ID theft and phishing scams
A new wave of ID thieves attacked consumers, in some cases swiping credit card numbers and personal information from tens of thousands of customers in a single operation. (Full story)
Internet diarists were noticed more than ever, even playing a role in the presidential election and in calling the major media corporations to account.

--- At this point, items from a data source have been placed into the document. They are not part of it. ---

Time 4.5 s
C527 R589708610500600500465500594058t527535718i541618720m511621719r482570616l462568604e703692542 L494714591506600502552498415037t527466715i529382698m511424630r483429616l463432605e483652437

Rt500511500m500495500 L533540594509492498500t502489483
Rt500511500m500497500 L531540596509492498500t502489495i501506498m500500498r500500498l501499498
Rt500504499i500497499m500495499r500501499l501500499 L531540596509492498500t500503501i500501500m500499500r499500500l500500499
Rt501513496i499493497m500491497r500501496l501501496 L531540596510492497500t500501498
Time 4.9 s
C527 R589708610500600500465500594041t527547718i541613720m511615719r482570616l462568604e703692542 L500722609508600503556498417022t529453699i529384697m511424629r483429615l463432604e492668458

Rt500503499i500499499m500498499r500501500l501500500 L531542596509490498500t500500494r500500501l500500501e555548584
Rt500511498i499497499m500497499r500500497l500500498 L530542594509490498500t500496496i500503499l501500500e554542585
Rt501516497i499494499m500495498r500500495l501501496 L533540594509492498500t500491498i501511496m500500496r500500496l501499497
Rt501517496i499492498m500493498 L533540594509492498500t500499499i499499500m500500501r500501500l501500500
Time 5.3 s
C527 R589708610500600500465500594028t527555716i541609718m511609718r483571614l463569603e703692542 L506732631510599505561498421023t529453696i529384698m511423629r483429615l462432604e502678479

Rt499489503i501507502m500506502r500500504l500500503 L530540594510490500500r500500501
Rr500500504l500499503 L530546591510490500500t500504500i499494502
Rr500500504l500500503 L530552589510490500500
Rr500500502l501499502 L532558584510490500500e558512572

Dictionary publisher Merriam-Webster named "blog" the most looked-up word on its Web site. (Bloggers get convention credentials)
Computer experts say they did not detect major discrepancies with e-voting technology, but, due to a lack of verifiable data to compare against, they warned that few ways exist to detect malfunctions or fraud. (Full story)

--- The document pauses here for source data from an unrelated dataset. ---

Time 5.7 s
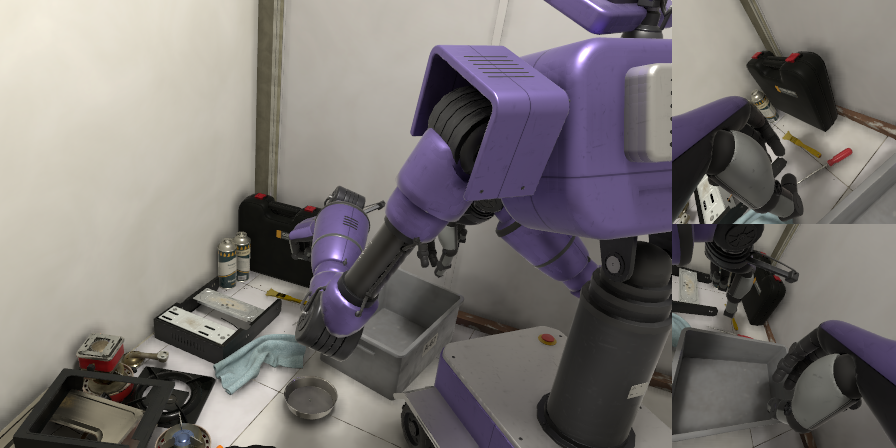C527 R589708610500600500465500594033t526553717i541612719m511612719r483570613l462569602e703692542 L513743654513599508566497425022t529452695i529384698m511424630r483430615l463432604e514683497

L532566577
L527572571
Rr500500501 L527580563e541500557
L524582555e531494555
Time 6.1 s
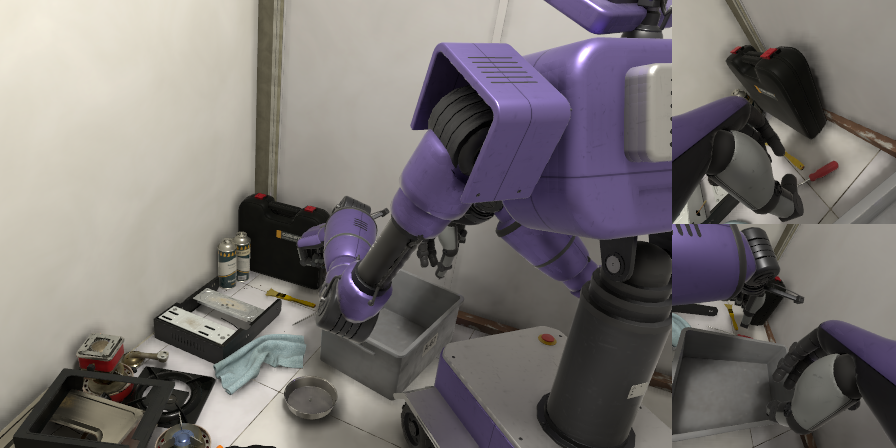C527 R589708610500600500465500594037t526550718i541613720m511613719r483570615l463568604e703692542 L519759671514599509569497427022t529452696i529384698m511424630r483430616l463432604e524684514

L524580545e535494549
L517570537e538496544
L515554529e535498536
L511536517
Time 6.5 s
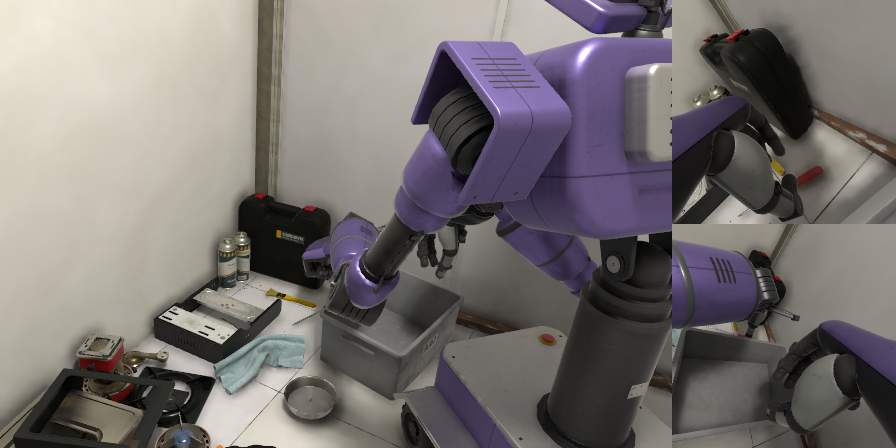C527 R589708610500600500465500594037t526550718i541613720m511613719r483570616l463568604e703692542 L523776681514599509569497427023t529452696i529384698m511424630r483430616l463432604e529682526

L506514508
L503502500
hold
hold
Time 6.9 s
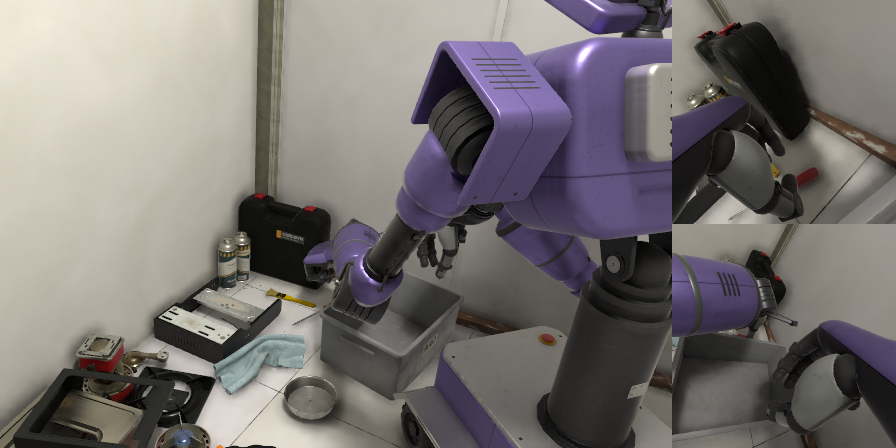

The booming popularity of hybrid cars such as the Honda Insight and Toyota Prius propelled the market far beyond early expectations, with hundreds of thousands of the vehicles on the road by the end of the year. (Full story)
Two rovers, like those in the graphic shown here, examined Mars' surface.
The spread of high-speed Internet -- through Wi-Fi and sometimes even municipal wireless networks -- took off, promising to once again change our relationship with technology. (Special Report: Wireless life)
Netsky-P was the hardest-hitting virus of 2004, disrupting tens of thousands of businesses and homes worldwide, while other viruses also exploited vulnerabilities in Microsoft's Windows operating system. (Sasser worm rips through Internet)
The year in science
Science stories this year chronicled everything from ecological destruction in the seas to the amazing accomplishments of entrepreneurs in space.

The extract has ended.